P/S Ratio less than X-Industry: This metric determines the value placed on each dollar of a company’s revenues. The lower the ratio, the better it is for picking a stock since the investor is paying less for each unit of sales.
% Change F1 Sales Estimate Revisions (four weeks) greater than X-Industry: Estimate revisions, better than the industry, are often seen to trigger an increase in stock price.
Operating Margin (average last five years) greater than 5%: Operating margin measures how much every dollar of a company's sales translates into profits. A high ratio indicates that the company has good cost control and sales are increasing faster than costs — an optimal situation.
Return on Equity (ROE) greater than 5%: This metric will ensure that sales growth is translated into profits and the company is not hoarding cash. A high ROE means that the company is spending wisely and is, in all likelihood, profitable.
Zacks Rank less than or equal to 2: Zacks Rank #1 (Strong Buy) or 2 (Buy) stocks are known to outperform, irrespective of the market environment. You can see the complete list of today’s Zacks #1 Rank stocks here.
3 Stocks With Robust Sales Growth to Buy
King of Prussia, PA-based Universal Health Services owns and operates acute care hospitals, behavioral health centers, surgical hospitals, ambulatory surgery centers and radiation oncology centers. UHS’ range of services includes general and specialty surgery, internal medicine, obstetrics, emergency room care, radiology, oncology, diagnostic care, coronary care, pediatric services, pharmacy services and/or behavioral health services.
Universal Health Services’ expected sales growth rate for 2026 is 5.2%. UHS carries a Zacks Rank #2 at present.

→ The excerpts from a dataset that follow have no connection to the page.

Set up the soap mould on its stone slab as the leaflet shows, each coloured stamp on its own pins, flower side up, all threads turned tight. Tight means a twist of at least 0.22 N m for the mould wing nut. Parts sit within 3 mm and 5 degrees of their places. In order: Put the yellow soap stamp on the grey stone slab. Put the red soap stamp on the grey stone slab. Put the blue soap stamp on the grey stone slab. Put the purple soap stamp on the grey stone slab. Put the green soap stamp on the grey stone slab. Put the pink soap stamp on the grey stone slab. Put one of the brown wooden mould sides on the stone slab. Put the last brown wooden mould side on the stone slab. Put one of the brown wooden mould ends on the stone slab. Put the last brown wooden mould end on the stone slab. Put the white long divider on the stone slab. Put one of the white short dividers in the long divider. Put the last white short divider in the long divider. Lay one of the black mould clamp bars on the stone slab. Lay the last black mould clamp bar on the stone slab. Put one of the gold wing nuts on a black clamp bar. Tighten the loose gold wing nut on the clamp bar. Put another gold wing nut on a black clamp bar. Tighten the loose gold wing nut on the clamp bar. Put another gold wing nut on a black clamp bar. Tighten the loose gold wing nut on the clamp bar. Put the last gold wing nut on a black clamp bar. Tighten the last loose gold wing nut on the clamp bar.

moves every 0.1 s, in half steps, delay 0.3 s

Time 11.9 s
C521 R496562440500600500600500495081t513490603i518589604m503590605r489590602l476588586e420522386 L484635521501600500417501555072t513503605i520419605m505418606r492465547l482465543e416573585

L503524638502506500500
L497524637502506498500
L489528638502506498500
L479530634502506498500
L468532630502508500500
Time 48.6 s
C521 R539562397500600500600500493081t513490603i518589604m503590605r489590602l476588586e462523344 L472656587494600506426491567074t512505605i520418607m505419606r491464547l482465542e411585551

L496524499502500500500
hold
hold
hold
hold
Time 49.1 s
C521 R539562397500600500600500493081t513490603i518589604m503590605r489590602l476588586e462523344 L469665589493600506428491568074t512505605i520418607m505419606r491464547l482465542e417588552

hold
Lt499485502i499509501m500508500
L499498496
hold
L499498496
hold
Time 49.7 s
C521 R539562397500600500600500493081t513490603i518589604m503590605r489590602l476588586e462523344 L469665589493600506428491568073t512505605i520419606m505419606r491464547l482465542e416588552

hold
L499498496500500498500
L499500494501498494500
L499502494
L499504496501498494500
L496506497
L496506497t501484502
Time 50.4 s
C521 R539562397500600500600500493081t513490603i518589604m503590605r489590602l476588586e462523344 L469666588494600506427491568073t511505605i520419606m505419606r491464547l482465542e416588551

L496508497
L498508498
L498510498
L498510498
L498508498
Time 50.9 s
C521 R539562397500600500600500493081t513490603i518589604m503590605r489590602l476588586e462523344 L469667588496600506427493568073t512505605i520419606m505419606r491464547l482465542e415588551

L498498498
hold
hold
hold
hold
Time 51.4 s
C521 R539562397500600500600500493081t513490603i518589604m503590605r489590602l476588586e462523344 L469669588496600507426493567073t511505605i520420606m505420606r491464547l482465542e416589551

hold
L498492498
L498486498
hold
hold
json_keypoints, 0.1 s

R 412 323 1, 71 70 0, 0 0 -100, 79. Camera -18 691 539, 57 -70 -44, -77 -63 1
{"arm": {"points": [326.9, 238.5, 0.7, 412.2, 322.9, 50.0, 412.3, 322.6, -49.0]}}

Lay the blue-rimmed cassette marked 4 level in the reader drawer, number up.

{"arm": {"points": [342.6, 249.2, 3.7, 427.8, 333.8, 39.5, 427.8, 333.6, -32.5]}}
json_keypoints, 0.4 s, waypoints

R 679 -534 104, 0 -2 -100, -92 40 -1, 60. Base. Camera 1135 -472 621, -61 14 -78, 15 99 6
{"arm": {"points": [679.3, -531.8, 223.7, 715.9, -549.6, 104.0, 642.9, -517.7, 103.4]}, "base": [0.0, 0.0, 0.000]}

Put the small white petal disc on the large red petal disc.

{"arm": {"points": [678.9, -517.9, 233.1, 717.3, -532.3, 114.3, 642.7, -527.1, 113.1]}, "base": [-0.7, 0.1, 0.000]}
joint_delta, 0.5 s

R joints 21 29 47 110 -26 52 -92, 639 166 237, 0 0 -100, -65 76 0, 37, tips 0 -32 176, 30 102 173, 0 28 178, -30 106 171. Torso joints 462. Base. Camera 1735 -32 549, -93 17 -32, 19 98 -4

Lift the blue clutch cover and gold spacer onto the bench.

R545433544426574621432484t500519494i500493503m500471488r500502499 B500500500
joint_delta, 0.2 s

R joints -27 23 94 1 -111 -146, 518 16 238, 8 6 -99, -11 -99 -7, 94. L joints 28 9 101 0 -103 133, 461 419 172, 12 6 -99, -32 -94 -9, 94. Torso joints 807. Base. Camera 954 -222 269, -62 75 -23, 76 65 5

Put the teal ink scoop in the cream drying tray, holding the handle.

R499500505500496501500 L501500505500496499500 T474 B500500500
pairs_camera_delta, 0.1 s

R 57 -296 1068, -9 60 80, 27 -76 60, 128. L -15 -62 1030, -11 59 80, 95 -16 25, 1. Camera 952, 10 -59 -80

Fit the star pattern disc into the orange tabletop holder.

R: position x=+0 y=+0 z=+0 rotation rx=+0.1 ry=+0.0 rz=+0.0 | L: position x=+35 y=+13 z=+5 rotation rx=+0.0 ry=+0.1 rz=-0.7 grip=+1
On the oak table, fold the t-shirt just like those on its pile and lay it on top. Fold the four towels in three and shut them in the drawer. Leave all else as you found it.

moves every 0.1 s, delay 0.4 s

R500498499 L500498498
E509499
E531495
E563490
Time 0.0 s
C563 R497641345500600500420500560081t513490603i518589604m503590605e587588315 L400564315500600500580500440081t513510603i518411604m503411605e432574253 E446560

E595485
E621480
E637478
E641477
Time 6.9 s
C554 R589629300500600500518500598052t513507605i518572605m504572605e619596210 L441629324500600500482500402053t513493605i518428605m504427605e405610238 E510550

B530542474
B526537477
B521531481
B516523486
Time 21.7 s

Headquartered in Phoenix, AZ, Pinnacle West Capital provides electricity services (wholesale or retail) in the state of Arizona through its subsidiaries. PNW is involved in the generation, transmission and distribution of electricity from coal, nuclear, gas, oil and solar.
Pinnacle West Capital’s expected sales growth rate for 2026 is 4.6%. PNW currently carries a Zacks Rank #2.
Based in Vancouver, Canada, Methanex is the world’s largest supplier of methanol to North America, Asia-Pacific, Europe and Latin America. MEOH purchases methanol from others under contract and on the spot market to meet customer requirements.
MEOH’s sales are expected to rise 9.8% in 2026. Methanex carries a Zacks Rank #2 at present.